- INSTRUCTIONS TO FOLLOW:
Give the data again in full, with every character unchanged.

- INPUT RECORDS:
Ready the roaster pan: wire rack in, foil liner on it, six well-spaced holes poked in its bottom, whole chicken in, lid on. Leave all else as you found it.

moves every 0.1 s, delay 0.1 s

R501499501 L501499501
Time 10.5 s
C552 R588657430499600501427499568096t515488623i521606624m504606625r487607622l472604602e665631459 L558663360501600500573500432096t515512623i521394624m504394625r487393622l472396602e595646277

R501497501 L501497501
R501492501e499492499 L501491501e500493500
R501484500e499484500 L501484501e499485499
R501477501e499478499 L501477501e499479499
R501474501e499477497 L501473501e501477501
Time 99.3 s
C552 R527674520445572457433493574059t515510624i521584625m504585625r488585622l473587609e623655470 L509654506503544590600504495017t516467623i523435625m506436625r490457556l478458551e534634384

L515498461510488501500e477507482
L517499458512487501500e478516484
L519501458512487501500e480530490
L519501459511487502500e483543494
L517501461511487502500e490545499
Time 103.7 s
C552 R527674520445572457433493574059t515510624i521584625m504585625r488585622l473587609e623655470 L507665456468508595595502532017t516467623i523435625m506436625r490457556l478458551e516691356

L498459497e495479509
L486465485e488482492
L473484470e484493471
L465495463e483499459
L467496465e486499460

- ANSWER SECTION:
Ready the roaster pan: wire rack in, foil liner on it, six well-spaced holes poked in its bottom, whole chicken in, lid on. Leave all else as you found it.

moves every 0.1 s, delay 0.1 s

R501499501 L501499501
Time 10.5 s
C552 R588657430499600501427499568096t515488623i521606624m504606625r487607622l472604602e665631459 L558663360501600500573500432096t515512623i521394624m504394625r487393622l472396602e595646277

R501497501 L501497501
R501492501e499492499 L501491501e500493500
R501484500e499484500 L501484501e499485499
R501477501e499478499 L501477501e499479499
R501474501e499477497 L501473501e501477501
Time 99.3 s
C552 R527674520445572457433493574059t515510624i521584625m504585625r488585622l473587609e623655470 L509654506503544590600504495017t516467623i523435625m506436625r490457556l478458551e534634384

L515498461510488501500e477507482
L517499458512487501500e478516484
L519501458512487501500e480530490
L519501459511487502500e483543494
L517501461511487502500e490545499
Time 103.7 s
C552 R527674520445572457433493574059t515510624i521584625m504585625r488585622l473587609e623655470 L507665456468508595595502532017t516467623i523435625m506436625r490457556l478458551e516691356

L498459497e495479509
L486465485e488482492
L473484470e484493471
L465495463e483499459
L467496465e486499460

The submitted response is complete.